Currently, Phase I production line of Innostar New Materials has a production capacity of 30 tons of sulfide solid-state electrolyte per year, with products covering various particle size specifications and electrolyte membranes, and samples have been sent to several leading battery companies for testing. According to the plan, Phase II production line, which will be launched in the second half of 2026, will increase the capacity to 300-500 tons/year, meeting the material needs of hundred-megawatt-scale battery projects.

"Future 'Three-Step' Plan: From Materials to Batteries, Targeting Next-Generation Technologies"

Inse Materials' ambitions extend far beyond electrolytes. The company's founder revealed that future research and development will focus on three major directions:

1. Deepen sulfide technology: optimize low-pressure adaptability, reduce battery assembly process difficulty, and promote the transformation of solid-state batteries from "laboratory samples" to "automotive-grade products."

2. Expand Anode Compatibility: Upgrade the matching degree of silicon-carbon anode materials to adapt to high-energy-density battery systems, helping electric vehicles achieve a range of over 1000 kilometers.

3. Layout of Frontier Fields: Explore lithium-rich manganese-based cathodes, lithium metal anodes, and anode-free systems to build up "ammunition" for solid-state battery technology iterations beyond 2030.

Solid-state battery "materials war" ignites: Can the Chinese contingent lead the world?

In the beginning of 2026, the solid-state battery sector is experiencing a wave of financing. From material breakthroughs by Yinshi New Materials, to equipment innovation by Gaoneng Shuzhao, and cross-industry entry by Jingke Energy, China's industrial chain is impacting the global market with a "full-chain effort."

Challenges remain.

Cost Challenge: The current cost of sulfide electrolytes is 5-10 times higher than that of liquid electrolytes, requiring cost reduction through scaled-up production.

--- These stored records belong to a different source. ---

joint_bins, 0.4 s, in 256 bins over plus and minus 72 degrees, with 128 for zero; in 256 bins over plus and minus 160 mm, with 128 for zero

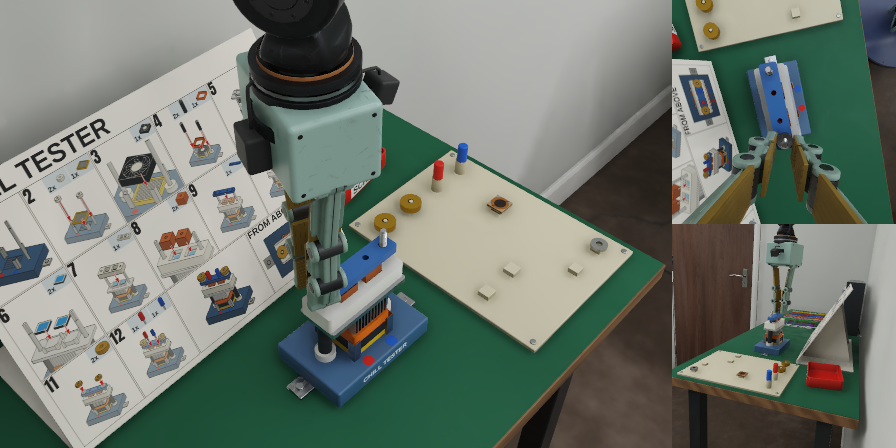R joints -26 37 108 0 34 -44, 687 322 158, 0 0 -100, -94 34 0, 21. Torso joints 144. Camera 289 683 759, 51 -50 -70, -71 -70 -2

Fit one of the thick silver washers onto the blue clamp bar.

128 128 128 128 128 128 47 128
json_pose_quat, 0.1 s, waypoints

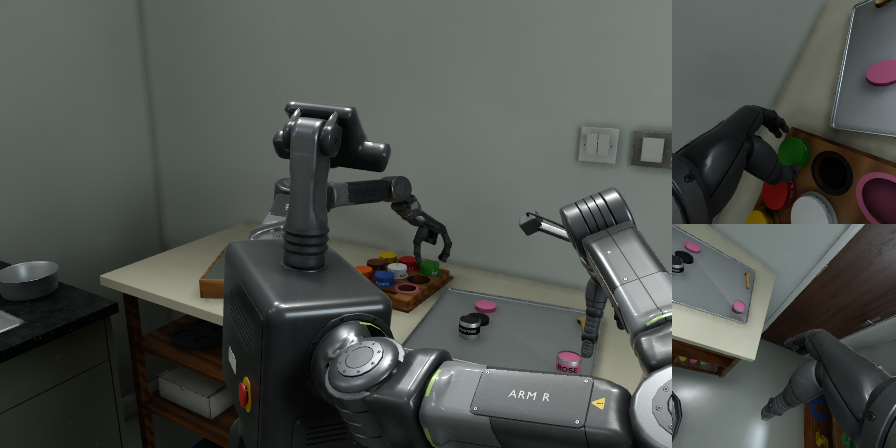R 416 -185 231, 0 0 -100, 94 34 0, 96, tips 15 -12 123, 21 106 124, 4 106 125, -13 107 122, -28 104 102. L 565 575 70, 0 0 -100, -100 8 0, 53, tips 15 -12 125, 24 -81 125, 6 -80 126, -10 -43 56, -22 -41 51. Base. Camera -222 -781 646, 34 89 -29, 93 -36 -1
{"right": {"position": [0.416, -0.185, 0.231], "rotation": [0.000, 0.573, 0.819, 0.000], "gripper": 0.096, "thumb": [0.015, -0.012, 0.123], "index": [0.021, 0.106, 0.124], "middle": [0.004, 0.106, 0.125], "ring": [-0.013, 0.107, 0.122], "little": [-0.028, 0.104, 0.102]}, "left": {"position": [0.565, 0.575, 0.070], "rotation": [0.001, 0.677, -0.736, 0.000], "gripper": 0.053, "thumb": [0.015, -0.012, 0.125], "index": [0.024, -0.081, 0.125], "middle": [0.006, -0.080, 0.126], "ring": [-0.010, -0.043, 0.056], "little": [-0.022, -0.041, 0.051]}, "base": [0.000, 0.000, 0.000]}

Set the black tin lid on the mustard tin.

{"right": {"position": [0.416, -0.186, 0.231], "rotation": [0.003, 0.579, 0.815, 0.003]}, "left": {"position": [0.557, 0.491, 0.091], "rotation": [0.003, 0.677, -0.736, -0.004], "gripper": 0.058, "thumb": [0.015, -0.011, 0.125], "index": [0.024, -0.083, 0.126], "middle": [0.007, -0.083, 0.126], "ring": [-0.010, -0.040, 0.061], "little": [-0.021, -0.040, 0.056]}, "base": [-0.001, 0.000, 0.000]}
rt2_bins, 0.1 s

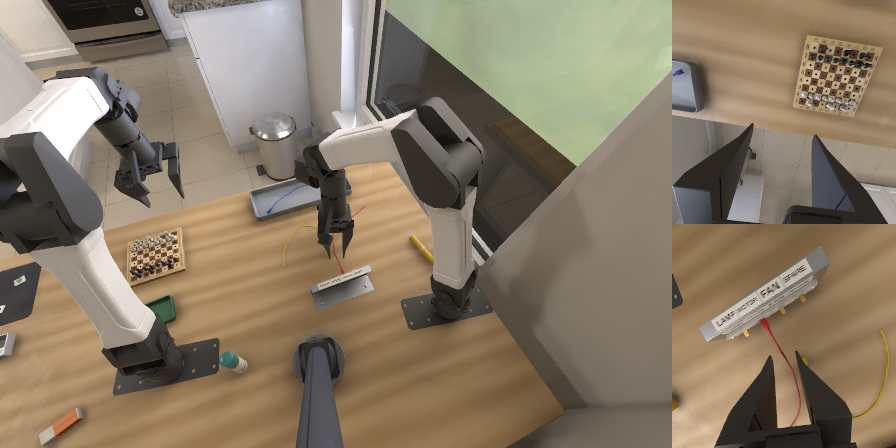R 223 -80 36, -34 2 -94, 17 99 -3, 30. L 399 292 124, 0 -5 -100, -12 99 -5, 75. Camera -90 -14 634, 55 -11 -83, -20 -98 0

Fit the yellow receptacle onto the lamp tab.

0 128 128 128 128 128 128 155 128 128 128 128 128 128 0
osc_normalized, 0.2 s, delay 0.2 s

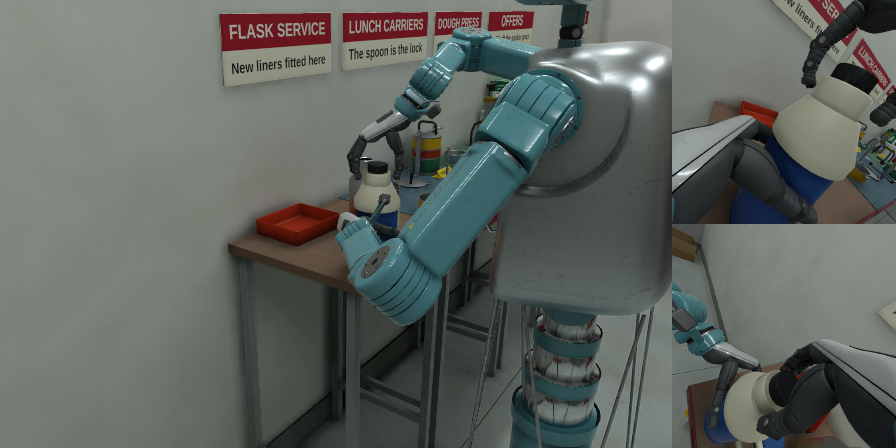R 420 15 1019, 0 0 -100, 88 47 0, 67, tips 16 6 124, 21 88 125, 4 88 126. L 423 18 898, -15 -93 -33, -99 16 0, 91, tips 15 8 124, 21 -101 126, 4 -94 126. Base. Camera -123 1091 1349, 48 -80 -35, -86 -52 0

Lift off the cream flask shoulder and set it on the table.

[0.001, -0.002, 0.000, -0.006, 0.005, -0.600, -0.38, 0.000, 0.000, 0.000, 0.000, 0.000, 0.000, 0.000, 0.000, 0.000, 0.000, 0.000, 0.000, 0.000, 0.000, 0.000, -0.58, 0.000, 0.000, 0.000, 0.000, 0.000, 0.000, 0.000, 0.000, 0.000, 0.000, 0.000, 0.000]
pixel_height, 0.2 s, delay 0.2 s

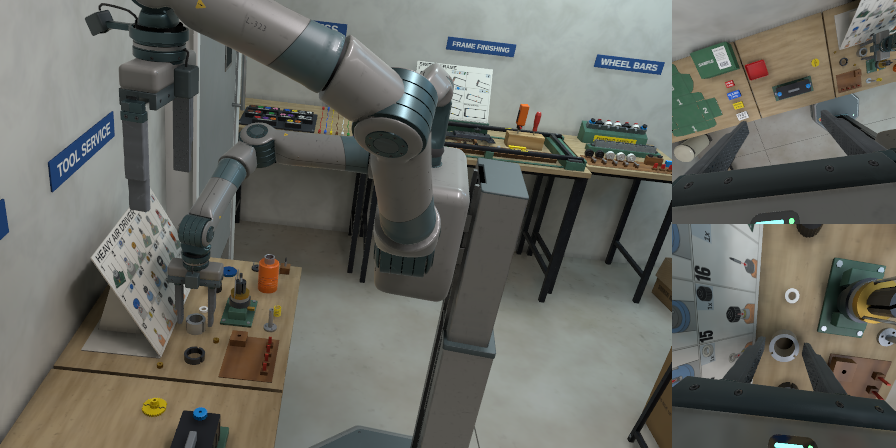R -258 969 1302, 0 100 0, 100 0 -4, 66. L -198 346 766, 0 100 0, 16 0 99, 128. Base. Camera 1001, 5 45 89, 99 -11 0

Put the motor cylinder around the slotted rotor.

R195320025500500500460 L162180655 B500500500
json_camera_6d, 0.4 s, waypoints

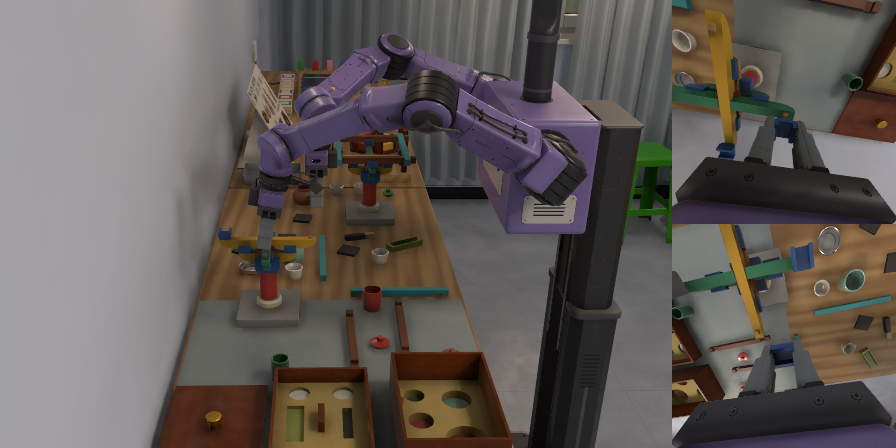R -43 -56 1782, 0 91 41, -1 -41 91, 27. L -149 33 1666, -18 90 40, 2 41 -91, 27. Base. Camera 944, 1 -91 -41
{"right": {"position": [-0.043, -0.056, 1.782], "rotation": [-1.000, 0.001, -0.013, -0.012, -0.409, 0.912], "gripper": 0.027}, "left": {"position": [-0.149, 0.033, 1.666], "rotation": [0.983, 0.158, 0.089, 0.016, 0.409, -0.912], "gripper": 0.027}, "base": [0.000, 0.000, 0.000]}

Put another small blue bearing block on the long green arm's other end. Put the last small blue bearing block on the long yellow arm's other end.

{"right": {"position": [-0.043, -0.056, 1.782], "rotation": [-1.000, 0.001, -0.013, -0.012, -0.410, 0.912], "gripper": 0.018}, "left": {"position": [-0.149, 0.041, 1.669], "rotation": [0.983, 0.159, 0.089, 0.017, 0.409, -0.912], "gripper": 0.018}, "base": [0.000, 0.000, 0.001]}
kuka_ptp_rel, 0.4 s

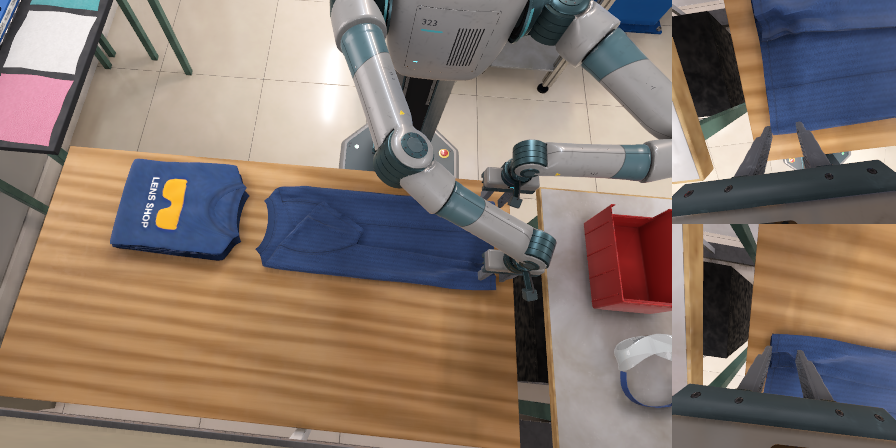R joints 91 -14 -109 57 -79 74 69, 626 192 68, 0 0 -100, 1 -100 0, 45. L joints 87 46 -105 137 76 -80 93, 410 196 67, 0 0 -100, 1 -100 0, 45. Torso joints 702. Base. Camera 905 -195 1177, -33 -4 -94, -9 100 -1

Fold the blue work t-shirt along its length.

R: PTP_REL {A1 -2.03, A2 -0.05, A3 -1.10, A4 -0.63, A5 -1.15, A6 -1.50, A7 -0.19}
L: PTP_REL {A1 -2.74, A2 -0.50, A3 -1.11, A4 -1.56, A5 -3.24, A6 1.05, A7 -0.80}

Ecological synergy: Materials, battery cells, and automakers need to form a "research and development - validation - mass production" closed loop to avoid "single-point breakthroughs" becoming "technology silos."

Opportunities abound.

It is predicted that the global solid-state battery market will exceed $150 billion by 2030, with materials accounting for over 40%. Leveraging a complete industrial chain and policy support, China is expected to dominate key areas such as sulfide electrolytes and silicon-based anodes.

Conclusion:

The commercialization of solid-state batteries is a game of "technological patience" versus "capital ambition." Inherent Materials' financing is not only a recognition of material innovation by capital, but also an epitome of the Chinese industrial chain moving towards "high-precision and cutting-edge." When more companies like "Inherent Materials" emerge, the "ultimate form" of solid-state batteries may no longer be distant—at that time, electric vehicles will bid farewell to "range anxiety," energy storage will usher in a "safety revolution," and China may stand at the forefront of this transformation.